Мать Люды Бочининой, статная белокурая женщина, прижала ладони к щекам. Лицо ее покраснело и распухло от слез. Она несколько раз кивнула Наталье, показывая, что да, все понимает, все правильно, глубоко вздохнула, пытаясь взять себя в руки, но слезы снова потекли из-под набрякших век, а черты лица расплылись.
Из палаты вышел молодой врач, невысокий и коренастый, и подошел к ним.
– Что это вы, мама, такие потоки льете! – с упреком сказал доктор Августе Стефановне. – У девочки легкое сотрясение… Могло быть и хуже.
– Я и говорю… – подхватила было Наталья, но доктор тут же переключился на нее:
– Скажите, а почему этим делом милиция занялась? Ведь инспектор ГИБДД все описал в рапорте. Водители автобуса и легковушки не виноваты, он мне сам говорил. Я ведь как раз дежурил, когда эту девочку привезли. Инспектор рассказывал, что она сама выскочила из-за автобуса наперерез «Москвичу», но отшатнулась от него, оступилась – и упала, ударившись головой о борт автобуса, а потом об асфальт. Так или не так?
– Так-то оно так… – уклончиво ответила Наталья и мысленно выругала себя за то, что ринулась в больницу, так и не узнав, что говорится об этом происшествии в сводке ГАИ.
– Но куда она так бежала, боже мой, куда?! – сквозь рыдания выговорила Августа Стефановна.
– Ну мало ли, может, подружку увидела и пустилась догонять, – предположила Наталья.
Врач нахмурился.
– Будь вы повнимательнее, девушка, – обратился он к Наталье, которая была как минимум лет на семь старше его, – вы бы обратили внимание, что состояние у больной крайне подавленное. Сотрясение-то у нее, прямо скажем, не тяжелое, средней тяжести, точнее говоря, но оно усугублено моральным кризисом.

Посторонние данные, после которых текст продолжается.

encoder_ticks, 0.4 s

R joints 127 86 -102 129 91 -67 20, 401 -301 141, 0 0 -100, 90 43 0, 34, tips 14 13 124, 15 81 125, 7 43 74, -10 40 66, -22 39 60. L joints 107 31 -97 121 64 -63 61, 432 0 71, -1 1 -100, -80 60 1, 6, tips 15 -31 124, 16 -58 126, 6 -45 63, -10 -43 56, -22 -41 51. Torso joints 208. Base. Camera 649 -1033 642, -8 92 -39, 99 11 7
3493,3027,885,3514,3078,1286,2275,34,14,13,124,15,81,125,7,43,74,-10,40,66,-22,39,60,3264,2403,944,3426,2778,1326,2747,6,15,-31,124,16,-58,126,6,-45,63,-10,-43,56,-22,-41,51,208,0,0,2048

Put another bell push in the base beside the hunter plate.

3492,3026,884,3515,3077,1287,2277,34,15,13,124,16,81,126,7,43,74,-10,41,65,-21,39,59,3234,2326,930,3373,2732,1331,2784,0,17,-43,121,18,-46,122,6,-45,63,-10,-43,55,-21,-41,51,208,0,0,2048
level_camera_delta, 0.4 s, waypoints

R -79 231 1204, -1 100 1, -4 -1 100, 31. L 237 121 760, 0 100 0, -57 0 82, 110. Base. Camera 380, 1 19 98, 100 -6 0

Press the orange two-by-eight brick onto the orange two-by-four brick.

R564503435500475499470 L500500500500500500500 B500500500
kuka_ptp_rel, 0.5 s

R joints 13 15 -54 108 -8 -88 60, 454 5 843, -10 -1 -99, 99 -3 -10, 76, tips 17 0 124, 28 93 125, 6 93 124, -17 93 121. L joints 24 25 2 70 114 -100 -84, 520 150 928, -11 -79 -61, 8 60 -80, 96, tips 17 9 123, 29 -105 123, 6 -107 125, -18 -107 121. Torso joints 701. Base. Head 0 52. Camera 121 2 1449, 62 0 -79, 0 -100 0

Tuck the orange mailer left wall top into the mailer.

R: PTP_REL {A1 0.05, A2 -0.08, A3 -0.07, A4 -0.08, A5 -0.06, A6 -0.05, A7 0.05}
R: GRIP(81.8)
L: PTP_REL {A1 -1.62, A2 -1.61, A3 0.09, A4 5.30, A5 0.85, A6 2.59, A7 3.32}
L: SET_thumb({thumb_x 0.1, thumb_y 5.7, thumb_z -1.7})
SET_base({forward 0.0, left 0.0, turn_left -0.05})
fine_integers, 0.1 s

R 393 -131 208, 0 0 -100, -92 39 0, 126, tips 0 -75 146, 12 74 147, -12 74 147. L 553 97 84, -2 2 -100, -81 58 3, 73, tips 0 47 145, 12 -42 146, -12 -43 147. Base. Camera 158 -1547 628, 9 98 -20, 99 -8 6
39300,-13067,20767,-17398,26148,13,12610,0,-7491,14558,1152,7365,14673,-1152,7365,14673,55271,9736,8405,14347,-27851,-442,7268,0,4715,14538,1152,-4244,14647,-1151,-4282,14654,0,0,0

– А что вы конкретно имеете в виду? – спросила Наталья.
– Да плачет она все время и никого не хочет видеть и слышать, даже меня! – неразборчиво выкрикнула Августа Стефановна.
– Но все-таки сотрясение… хоть и средней тяжести… – заикнулась Наталья.
– Да у нее будто не сотрясение, а потрясение! – всхлипнула Августа Стефановна.
– Нет, мама, так нельзя, – сердито сказал врач. – Вы мне скоро всех потрясете таким образом. Пойдите-ка вон в садик, подышите и успокойтесь. Давайте, давайте…
Его звала медсестра, нетерпеливо окликая: «Валерий Петрович, Валерий Петрович!», но он не отстал, пока буквально не выпроводил обеих женщин из отделения.